The wage gap between Latina workers and white, non-Hispanic men is the largest gap for any major racial or ethnic group, with Latinas earning 57 cents for every dollar a non-Hispanic white man earns, according to the Department of Labor.

At more than 12 million workers, Latinas make up 16% of the country’s female labor force. That number is expected to grow considerably over the next several years, according to the Bureau of Labor Statistics.

This wage gap persists when educational levels are taken into account. Hispanic women with a bachelor’s degree make 64.6% of what white, non-Hispanic men make with the same degree. And Latinas with bachelor’s degrees still have median weekly earnings less than those of white men with only some college education or an associate degree.

The current wage gap reflects a long-standing pattern. Latina workers have consistently earned below 60 cents on a white man’s dollar over the past three decades, and the disparity today is only around 5 cents smaller than it was in 1990, according to the Department of Labor.

The wage gap for Black women has also closed by about 5 cents, while the gap for white, non-Hispanic women has closed by more than 10 cents and the gap for Asian-American women has closed completely, the Labor Department said.

That wage gap is no doubt reflected in the fact that nearly one in 10 Latinas working 27 hours or more each week is living below the poverty line — nearly twice the rate of non-Hispanic white women.

“Due to occupational segregation, workplace harassment and discrimination, as well as a lack of workplace protections, Latinas are amongst those most likely to face poverty and low wages,” Analilia Mejia, deputy director of the Women’s Bureau at the Department of Labor, said in a video statement.

Latina workers were also among those hardest hit by the pandemic economic downturn. Latinas are overrepresented in low-wage jobs, which have scarce opportunities for remote work and largely lacked access to paid family or medical leave even before the pandemic. That made it even more challenging to care for family members when they became ill with COVID-19, which Latinos did at 1.9 times the rate of white, non-Hispanic people in the U.S., according to the Centers for Disease Control and Prevention.
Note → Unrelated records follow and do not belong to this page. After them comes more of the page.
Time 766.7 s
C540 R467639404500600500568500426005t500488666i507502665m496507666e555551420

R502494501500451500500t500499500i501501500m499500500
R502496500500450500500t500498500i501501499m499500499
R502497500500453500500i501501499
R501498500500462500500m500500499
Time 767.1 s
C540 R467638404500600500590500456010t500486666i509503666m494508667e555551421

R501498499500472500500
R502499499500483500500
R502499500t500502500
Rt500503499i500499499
As a group, Latino workers were least likely to be able to work from home and most likely to lose their job during the height of the pandemic, according to a report by the left-leaning Economic Policy Institute (EPI), and the greatest number of job losses were among Latina workers.
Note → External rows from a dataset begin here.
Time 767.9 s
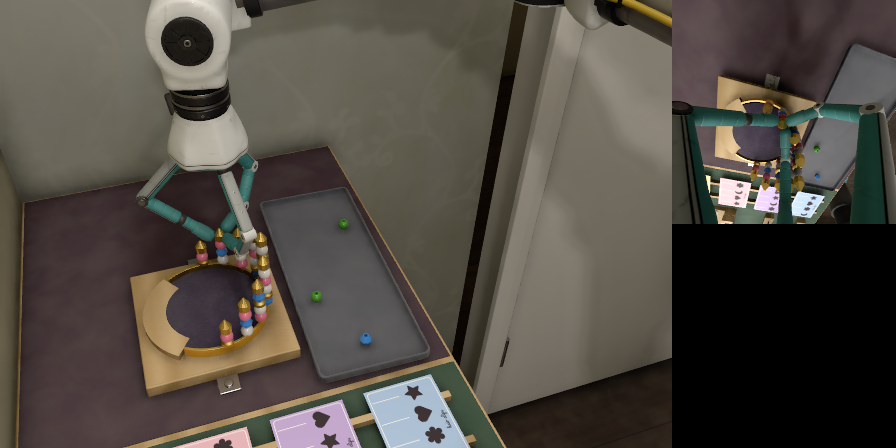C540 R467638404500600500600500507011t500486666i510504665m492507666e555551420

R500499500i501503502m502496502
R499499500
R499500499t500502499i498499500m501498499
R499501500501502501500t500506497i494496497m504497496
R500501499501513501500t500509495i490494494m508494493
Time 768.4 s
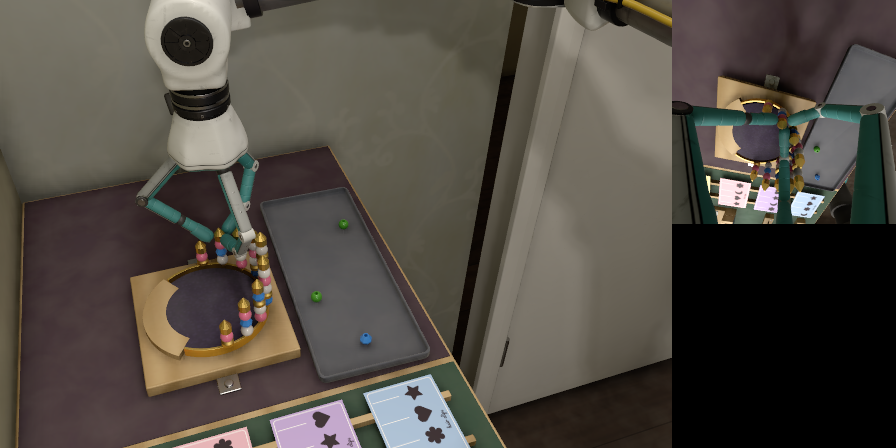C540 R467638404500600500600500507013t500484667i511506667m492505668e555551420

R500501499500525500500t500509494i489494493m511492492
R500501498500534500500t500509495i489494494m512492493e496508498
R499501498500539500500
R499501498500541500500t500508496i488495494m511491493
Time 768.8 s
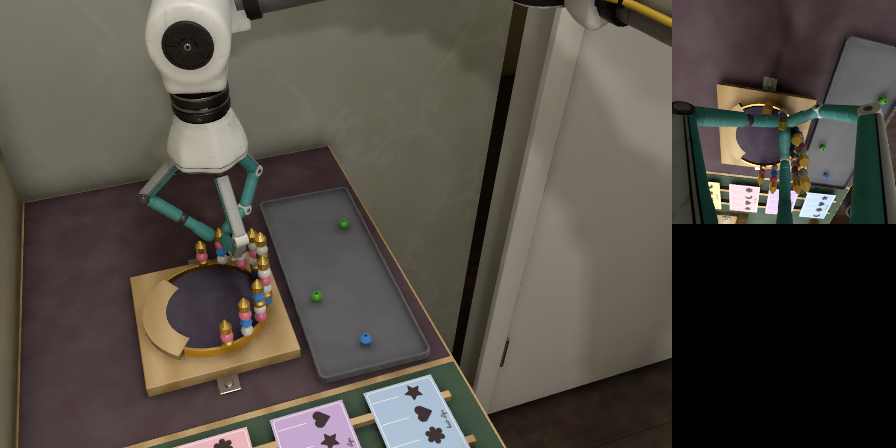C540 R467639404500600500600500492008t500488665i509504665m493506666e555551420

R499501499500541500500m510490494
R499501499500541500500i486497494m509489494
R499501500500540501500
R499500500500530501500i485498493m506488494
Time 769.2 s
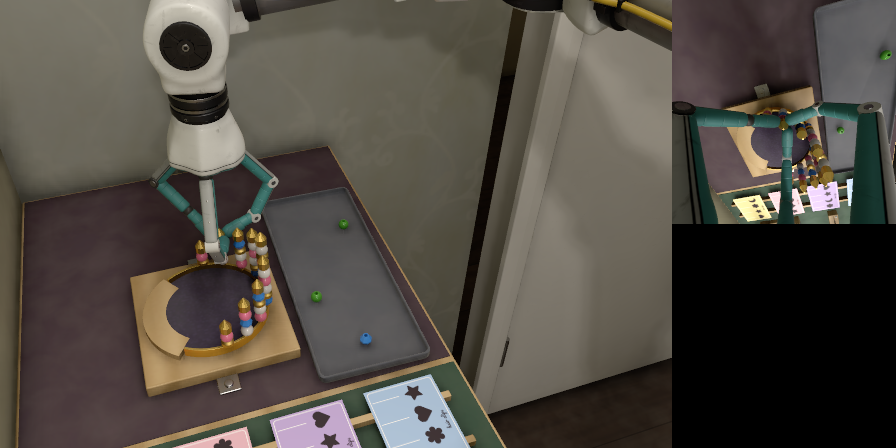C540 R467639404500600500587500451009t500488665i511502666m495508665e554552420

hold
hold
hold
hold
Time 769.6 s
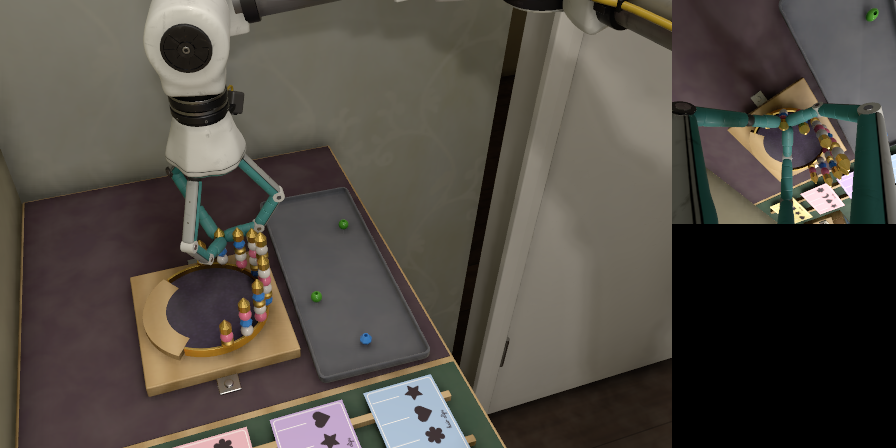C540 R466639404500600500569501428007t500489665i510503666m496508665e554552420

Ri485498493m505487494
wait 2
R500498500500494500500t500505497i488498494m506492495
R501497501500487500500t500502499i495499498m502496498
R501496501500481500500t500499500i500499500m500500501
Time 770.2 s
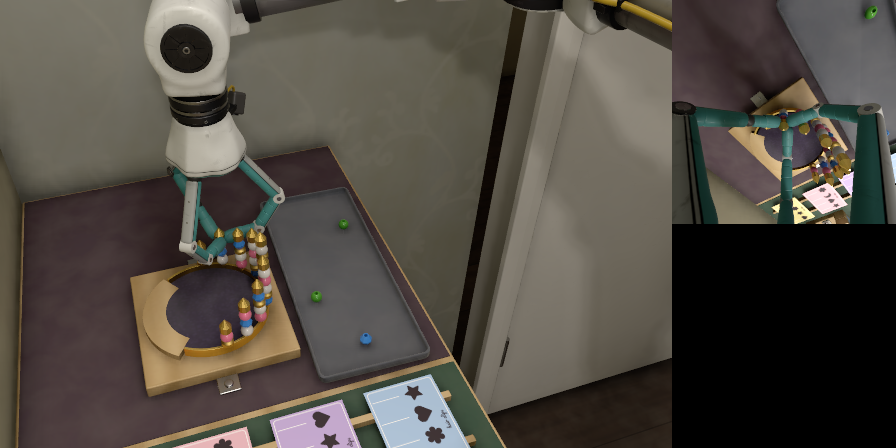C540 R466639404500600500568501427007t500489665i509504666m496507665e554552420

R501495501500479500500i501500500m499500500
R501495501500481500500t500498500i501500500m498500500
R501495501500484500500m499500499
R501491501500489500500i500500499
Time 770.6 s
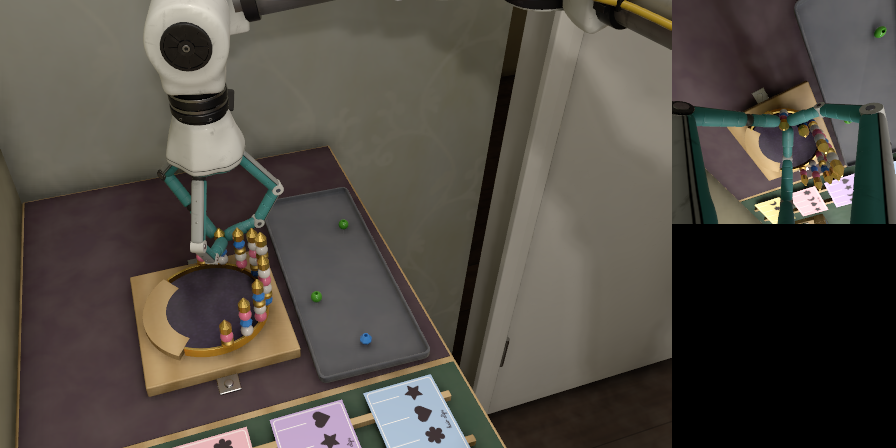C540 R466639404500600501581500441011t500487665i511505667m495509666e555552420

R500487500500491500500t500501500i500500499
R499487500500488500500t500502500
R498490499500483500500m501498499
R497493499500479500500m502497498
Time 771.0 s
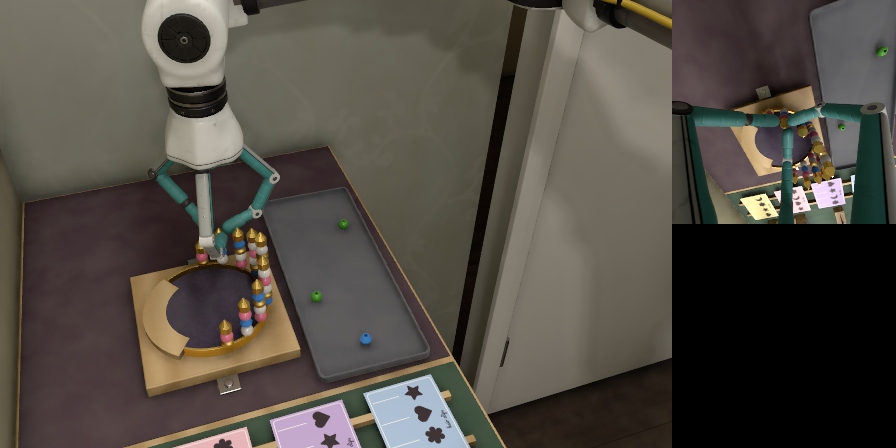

Hispanic women are less likely to work due to family responsibilities than white women, according to a report from UnidosUS, the nation’s largest Hispanic civil rights and advocacy organization. Six in 10 Latina workers surveyed said their family responsibilities increased during the pandemic, while nearly half drained their savings to stay afloat.
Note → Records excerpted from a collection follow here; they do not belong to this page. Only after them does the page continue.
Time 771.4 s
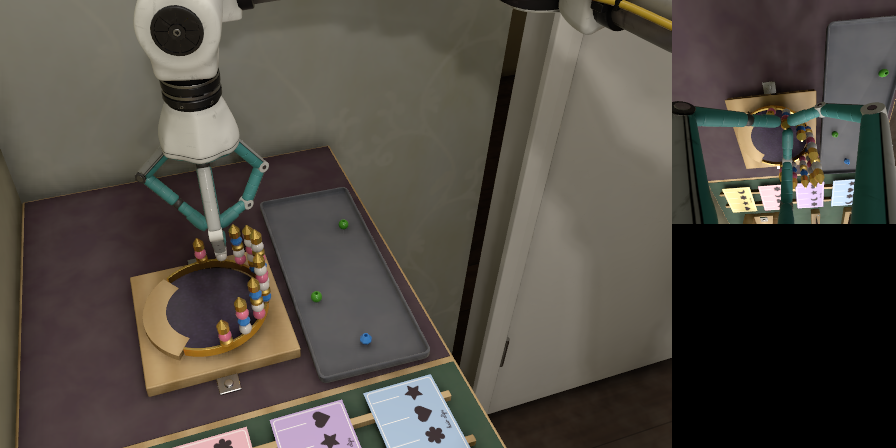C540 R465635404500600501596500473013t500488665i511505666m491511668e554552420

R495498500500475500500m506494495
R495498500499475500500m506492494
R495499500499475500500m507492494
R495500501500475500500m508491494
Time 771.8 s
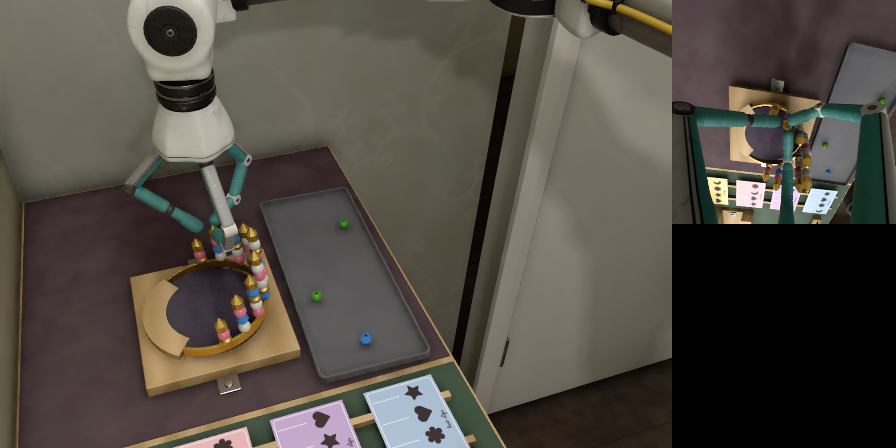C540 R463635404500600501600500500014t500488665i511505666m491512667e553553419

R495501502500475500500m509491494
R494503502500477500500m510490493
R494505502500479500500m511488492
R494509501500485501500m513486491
“If we are to break the cycle for this generation of Latinas, as well as those to come, we must implement strategies that hard-wire equity,” Mejia of the Labor Department said.

While employment levels have rebounded across the board, Latina workers have not recovered as strongly as other groups. The September unemployment rate for Hispanic women was 5.6%, compared to 3.7% for white women.

And according to the EPI, Latina workers in jobs that are critical to the recovery from COVID-19 — like teachers, child-care workers, food industry workers and healthcare workers — make anywhere from 6% to 32% less than white men in the same roles.